This project explores and analyzes a dataset related to depression and various personal and lifestyle factors. The goal is to uncover insights about depression risk based on factors such as age, income, marital status, smoking habits, physical activity levels, alcohol consumption, and more. The analysis aims to help understand patterns, create new features, and perform statistical tests to guide potential intervention strategies for mental health improvement.
The dataset contains data points related to individuals, including:
- Demographic information (e.g., age, marital status, education level, income)
- Health-related behaviors (e.g., smoking status, alcohol consumption, physical activity)
- Mental health indicators (e.g., history of mental illness, family history of depression)
- Lifestyle and wellness features (e.g., dietary habits, sleep quality)
This project performs data cleaning, feature engineering, exploratory data analysis (EDA), and statistical tests to explore relationships between these factors and depression risk.
The dataset used in this project is publicly available on Kaggle. It includes various features related to people's lifestyles and health history. More details about the columns can be found on the Kaggle dataset page.
Columns in the Dataset:
- Age: The age of the individual in years.
- Marital Status: The marital status of the individual.
- Education Level: The highest level of education attained.
- Number of Children: The number of children the individual has.
- Smoking Status: Indicates whether the individual smokes or not.
- Physical Activity Level: The level of physical activity undertaken by the individual.

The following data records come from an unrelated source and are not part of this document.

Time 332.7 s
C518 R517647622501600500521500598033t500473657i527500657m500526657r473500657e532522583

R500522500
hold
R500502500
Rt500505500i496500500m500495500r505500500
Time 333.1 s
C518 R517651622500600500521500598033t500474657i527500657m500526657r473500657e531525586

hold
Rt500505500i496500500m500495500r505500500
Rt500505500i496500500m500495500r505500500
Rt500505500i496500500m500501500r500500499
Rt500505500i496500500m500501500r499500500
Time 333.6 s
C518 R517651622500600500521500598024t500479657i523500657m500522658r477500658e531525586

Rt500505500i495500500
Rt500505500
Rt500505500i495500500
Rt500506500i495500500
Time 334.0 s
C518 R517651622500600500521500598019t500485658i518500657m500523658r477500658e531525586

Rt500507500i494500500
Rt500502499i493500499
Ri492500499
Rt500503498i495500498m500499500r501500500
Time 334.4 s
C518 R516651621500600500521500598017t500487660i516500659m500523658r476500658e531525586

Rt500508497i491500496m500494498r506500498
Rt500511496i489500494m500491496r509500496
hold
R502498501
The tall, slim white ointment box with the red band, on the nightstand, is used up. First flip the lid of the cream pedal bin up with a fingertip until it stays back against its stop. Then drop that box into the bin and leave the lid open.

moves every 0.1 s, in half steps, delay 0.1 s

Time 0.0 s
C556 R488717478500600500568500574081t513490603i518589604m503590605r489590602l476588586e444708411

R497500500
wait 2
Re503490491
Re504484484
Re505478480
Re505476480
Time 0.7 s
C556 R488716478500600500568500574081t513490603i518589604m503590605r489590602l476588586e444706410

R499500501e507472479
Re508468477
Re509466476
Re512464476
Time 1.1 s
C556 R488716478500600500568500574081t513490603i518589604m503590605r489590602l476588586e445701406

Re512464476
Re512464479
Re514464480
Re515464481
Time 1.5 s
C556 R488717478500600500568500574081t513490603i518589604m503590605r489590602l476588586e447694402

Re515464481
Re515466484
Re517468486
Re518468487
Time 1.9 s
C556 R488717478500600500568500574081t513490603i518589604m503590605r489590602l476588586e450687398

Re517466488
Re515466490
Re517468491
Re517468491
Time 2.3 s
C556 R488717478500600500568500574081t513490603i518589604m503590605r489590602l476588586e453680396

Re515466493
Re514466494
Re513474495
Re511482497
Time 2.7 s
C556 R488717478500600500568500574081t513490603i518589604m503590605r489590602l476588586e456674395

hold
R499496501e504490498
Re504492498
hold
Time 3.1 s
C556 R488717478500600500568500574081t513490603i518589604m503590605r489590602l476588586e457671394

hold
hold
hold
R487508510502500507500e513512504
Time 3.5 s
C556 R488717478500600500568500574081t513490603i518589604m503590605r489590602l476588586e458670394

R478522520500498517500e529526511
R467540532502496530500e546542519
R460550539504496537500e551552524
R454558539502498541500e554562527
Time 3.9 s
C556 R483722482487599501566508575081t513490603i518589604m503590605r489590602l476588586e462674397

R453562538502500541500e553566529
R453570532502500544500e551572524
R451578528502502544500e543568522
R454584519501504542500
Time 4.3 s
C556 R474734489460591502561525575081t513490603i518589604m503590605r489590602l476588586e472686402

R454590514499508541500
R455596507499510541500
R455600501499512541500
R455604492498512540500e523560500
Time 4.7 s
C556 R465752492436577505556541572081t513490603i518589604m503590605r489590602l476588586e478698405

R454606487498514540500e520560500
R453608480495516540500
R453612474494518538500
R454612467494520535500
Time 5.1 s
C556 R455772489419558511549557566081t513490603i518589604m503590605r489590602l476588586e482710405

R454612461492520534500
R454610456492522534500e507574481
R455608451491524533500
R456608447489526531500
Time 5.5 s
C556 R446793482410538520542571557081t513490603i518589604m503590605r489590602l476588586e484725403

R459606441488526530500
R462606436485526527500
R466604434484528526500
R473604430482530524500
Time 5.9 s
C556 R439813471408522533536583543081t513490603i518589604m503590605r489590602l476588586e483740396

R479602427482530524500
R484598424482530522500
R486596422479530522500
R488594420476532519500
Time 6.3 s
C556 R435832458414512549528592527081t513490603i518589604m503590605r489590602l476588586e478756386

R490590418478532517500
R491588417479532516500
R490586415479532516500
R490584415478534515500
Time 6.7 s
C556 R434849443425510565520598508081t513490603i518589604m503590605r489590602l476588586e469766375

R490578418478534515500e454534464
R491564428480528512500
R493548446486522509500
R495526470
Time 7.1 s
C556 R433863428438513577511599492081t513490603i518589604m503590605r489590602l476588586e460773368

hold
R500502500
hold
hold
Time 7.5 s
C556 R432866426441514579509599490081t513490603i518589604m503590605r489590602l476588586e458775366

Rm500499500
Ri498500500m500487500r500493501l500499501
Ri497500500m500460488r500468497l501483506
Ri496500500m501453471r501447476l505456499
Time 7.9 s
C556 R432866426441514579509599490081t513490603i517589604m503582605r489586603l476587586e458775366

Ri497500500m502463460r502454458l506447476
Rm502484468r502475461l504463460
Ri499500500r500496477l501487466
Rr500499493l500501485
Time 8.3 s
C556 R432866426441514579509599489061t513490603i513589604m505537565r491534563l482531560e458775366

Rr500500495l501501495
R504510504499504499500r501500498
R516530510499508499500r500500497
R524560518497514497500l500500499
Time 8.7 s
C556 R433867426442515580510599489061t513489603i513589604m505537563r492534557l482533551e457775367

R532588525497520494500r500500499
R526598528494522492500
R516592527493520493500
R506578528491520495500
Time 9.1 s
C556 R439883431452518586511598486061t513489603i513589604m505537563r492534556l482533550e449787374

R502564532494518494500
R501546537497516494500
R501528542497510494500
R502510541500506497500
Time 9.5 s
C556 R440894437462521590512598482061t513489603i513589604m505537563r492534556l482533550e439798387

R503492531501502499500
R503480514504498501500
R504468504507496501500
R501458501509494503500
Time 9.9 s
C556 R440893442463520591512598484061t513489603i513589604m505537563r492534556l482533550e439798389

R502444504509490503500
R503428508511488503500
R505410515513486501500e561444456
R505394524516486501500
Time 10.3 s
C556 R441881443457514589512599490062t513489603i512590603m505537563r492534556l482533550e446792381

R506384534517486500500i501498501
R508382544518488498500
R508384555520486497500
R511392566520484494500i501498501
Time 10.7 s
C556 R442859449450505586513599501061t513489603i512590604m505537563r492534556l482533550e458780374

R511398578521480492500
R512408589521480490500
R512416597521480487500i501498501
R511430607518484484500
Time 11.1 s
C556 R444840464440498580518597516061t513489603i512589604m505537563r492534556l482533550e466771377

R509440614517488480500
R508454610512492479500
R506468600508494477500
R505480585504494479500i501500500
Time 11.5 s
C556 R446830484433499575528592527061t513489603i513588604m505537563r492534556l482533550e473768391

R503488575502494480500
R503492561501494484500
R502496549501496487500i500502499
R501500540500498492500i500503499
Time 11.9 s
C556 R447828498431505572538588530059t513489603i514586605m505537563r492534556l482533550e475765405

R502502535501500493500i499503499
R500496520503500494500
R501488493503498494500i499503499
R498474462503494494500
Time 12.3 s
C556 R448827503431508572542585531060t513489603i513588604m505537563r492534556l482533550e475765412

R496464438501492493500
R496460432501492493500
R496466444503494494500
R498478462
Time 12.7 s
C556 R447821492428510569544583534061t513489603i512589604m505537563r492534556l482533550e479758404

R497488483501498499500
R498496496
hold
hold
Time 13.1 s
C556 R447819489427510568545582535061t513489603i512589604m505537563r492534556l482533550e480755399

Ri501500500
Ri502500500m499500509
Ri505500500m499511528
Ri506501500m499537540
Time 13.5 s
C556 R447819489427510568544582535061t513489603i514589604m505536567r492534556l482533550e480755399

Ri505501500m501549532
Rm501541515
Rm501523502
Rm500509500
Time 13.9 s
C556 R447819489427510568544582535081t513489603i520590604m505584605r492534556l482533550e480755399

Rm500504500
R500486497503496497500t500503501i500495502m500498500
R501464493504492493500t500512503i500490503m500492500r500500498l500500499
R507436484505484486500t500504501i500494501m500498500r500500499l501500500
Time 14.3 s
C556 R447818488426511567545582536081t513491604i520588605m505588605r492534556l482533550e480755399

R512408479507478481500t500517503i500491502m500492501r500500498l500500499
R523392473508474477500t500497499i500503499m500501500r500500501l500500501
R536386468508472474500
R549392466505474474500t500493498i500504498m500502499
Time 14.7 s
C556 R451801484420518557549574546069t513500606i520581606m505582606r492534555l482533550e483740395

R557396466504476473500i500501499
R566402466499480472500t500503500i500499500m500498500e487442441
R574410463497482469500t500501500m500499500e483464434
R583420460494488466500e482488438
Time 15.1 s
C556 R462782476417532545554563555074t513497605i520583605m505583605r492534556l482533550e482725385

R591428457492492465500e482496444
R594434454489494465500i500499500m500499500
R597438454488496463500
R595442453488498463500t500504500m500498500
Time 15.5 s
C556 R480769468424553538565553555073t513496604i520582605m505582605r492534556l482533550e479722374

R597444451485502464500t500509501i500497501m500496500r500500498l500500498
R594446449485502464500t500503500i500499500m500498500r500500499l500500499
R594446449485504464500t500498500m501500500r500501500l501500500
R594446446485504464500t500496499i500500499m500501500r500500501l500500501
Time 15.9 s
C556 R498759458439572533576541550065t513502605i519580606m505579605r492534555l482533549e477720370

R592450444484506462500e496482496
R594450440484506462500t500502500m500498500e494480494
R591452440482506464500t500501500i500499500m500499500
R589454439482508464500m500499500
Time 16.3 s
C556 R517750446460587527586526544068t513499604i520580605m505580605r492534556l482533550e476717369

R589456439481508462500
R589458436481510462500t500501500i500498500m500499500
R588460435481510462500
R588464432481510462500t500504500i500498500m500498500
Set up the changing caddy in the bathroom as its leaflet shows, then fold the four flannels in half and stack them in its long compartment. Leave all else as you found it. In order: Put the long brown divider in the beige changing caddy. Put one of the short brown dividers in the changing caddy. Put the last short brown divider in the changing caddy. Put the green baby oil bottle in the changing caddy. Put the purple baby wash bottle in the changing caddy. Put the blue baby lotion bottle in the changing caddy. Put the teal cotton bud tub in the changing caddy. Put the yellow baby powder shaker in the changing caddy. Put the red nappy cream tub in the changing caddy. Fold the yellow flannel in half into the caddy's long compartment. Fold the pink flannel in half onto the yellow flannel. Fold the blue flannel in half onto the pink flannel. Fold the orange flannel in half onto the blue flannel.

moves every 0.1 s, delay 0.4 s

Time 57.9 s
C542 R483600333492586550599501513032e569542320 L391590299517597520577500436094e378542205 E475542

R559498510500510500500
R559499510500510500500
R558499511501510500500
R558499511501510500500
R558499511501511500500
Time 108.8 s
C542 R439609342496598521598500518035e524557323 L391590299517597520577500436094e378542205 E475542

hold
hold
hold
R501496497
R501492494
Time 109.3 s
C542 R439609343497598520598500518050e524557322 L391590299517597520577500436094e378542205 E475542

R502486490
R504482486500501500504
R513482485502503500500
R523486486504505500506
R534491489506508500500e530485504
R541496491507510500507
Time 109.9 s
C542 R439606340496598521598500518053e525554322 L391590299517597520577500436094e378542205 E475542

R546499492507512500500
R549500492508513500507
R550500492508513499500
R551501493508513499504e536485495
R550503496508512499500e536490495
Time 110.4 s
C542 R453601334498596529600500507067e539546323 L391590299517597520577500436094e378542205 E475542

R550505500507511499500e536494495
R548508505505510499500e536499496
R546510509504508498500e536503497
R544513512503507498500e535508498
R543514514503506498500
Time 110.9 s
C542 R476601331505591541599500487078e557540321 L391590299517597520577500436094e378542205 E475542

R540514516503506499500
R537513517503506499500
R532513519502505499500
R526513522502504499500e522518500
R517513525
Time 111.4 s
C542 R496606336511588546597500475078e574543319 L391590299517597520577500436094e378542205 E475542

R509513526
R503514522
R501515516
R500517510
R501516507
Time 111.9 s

- Income: The individual's annual income.
- Alcohol Consumption: The individual's level of alcohol consumption.
- Dietary Habits: The individual's dietary habits (e.g., healthy, moderate, unhealthy).
- Sleep Patterns: The quality of the individual's sleep.
- History of Mental Illness: Whether the individual has a history of mental illness.
- History of Substance Abuse: Whether the individual has a history of substance abuse.
- Family History of Depression: Whether the individual has a family history of depression.
- Chronic Medical Conditions: Whether the individual has any chronic medical conditions.
- Python: The primary programming language utilized for data analysis and processing.
- Pandas: Used extensively for data cleaning, manipulation, and handling missing values.
- Matplotlib & Seaborn: Employed for creating visualizations, such as bar plots, to explore relationships in the dataset.
- NumPy: Used for efficient numerical operations and calculations.
- SciPy: Applied for conducting the Chi-Square test and other statistical analyses.
The main objectives of the analysis are:
- Impute missing data in the dataset.
- Create new features like the Depression Risk score and the Healthy Lifestyle Score.
- Analyze the relationships between lifestyle factors (e.g., smoking, alcohol consumption, physical activity) and depression risk.
- Conduct statistical tests like the Chi-Square Test to examine associations (e.g., between smoking status and family history of depression).
- Visualize insights and relationships between various features.
- Data Preprocessing: Clean the dataset by handling missing values and outliers, ensuring data consistency.
- Feature Engineering: Create new features such as the Healthy Lifestyle Score, Depression Risk, and Family Status (based on marital status and number of children).
- Statistical Testing: Use tests such as the Chi-Square Test to check the relationship between smoking status and family history of depression.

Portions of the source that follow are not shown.